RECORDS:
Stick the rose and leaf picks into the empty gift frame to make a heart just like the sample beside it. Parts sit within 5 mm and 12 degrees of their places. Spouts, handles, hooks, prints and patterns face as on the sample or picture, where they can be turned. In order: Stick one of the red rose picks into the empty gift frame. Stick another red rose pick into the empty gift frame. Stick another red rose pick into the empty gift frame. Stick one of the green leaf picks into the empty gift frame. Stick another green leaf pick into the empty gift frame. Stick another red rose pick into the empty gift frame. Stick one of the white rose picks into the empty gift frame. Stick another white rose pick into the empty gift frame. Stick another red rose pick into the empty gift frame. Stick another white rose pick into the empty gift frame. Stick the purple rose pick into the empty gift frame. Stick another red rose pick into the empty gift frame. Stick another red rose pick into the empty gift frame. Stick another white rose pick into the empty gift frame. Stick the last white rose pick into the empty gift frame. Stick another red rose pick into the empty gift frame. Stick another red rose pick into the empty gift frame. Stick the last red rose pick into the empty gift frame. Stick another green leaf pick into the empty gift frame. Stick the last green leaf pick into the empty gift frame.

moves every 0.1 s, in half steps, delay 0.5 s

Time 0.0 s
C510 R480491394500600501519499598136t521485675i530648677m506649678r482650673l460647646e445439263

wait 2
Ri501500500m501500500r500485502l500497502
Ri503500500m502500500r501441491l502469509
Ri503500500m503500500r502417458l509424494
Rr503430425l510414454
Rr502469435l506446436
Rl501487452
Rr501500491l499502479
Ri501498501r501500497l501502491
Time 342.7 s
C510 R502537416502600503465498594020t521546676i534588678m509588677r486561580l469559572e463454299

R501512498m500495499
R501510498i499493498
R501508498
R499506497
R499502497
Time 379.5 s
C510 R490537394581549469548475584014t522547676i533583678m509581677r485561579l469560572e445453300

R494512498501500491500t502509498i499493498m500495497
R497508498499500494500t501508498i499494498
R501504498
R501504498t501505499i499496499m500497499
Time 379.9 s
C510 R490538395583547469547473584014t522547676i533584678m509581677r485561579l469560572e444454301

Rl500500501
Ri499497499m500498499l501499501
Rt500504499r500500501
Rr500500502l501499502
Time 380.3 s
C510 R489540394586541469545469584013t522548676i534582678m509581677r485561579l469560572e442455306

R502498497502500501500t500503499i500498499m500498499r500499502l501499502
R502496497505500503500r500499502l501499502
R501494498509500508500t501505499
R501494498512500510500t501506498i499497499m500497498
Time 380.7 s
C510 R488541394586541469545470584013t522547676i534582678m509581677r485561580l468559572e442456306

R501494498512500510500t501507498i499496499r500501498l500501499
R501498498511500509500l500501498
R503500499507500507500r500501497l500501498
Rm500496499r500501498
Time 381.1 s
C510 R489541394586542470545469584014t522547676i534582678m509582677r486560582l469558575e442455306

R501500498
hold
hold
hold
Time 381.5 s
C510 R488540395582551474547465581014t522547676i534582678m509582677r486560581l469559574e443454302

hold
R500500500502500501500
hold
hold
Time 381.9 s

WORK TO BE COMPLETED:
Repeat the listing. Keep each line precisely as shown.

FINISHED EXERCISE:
Stick the rose and leaf picks into the empty gift frame to make a heart just like the sample beside it. Parts sit within 5 mm and 12 degrees of their places. Spouts, handles, hooks, prints and patterns face as on the sample or picture, where they can be turned. In order: Stick one of the red rose picks into the empty gift frame. Stick another red rose pick into the empty gift frame. Stick another red rose pick into the empty gift frame. Stick one of the green leaf picks into the empty gift frame. Stick another green leaf pick into the empty gift frame. Stick another red rose pick into the empty gift frame. Stick one of the white rose picks into the empty gift frame. Stick another white rose pick into the empty gift frame. Stick another red rose pick into the empty gift frame. Stick another white rose pick into the empty gift frame. Stick the purple rose pick into the empty gift frame. Stick another red rose pick into the empty gift frame. Stick another red rose pick into the empty gift frame. Stick another white rose pick into the empty gift frame. Stick the last white rose pick into the empty gift frame. Stick another red rose pick into the empty gift frame. Stick another red rose pick into the empty gift frame. Stick the last red rose pick into the empty gift frame. Stick another green leaf pick into the empty gift frame. Stick the last green leaf pick into the empty gift frame.

moves every 0.1 s, in half steps, delay 0.5 s

Time 0.0 s
C510 R480491394500600501519499598136t521485675i530648677m506649678r482650673l460647646e445439263

wait 2
Ri501500500m501500500r500485502l500497502
Ri503500500m502500500r501441491l502469509
Ri503500500m503500500r502417458l509424494
Rr503430425l510414454
Rr502469435l506446436
Rl501487452
Rr501500491l499502479
Ri501498501r501500497l501502491
Time 342.7 s
C510 R502537416502600503465498594020t521546676i534588678m509588677r486561580l469559572e463454299

R501512498m500495499
R501510498i499493498
R501508498
R499506497
R499502497
Time 379.5 s
C510 R490537394581549469548475584014t522547676i533583678m509581677r485561579l469560572e445453300

R494512498501500491500t502509498i499493498m500495497
R497508498499500494500t501508498i499494498
R501504498
R501504498t501505499i499496499m500497499
Time 379.9 s
C510 R490538395583547469547473584014t522547676i533584678m509581677r485561579l469560572e444454301

Rl500500501
Ri499497499m500498499l501499501
Rt500504499r500500501
Rr500500502l501499502
Time 380.3 s
C510 R489540394586541469545469584013t522548676i534582678m509581677r485561579l469560572e442455306

R502498497502500501500t500503499i500498499m500498499r500499502l501499502
R502496497505500503500r500499502l501499502
R501494498509500508500t501505499
R501494498512500510500t501506498i499497499m500497498
Time 380.7 s
C510 R488541394586541469545470584013t522547676i534582678m509581677r485561580l468559572e442456306

R501494498512500510500t501507498i499496499r500501498l500501499
R501498498511500509500l500501498
R503500499507500507500r500501497l500501498
Rm500496499r500501498
Time 381.1 s
C510 R489541394586542470545469584014t522547676i534582678m509582677r486560582l469558575e442455306

R501500498
hold
hold
hold
Time 381.5 s
C510 R488540395582551474547465581014t522547676i534582678m509582677r486560581l469559574e443454302

hold
R500500500502500501500
hold
hold
Time 381.9 s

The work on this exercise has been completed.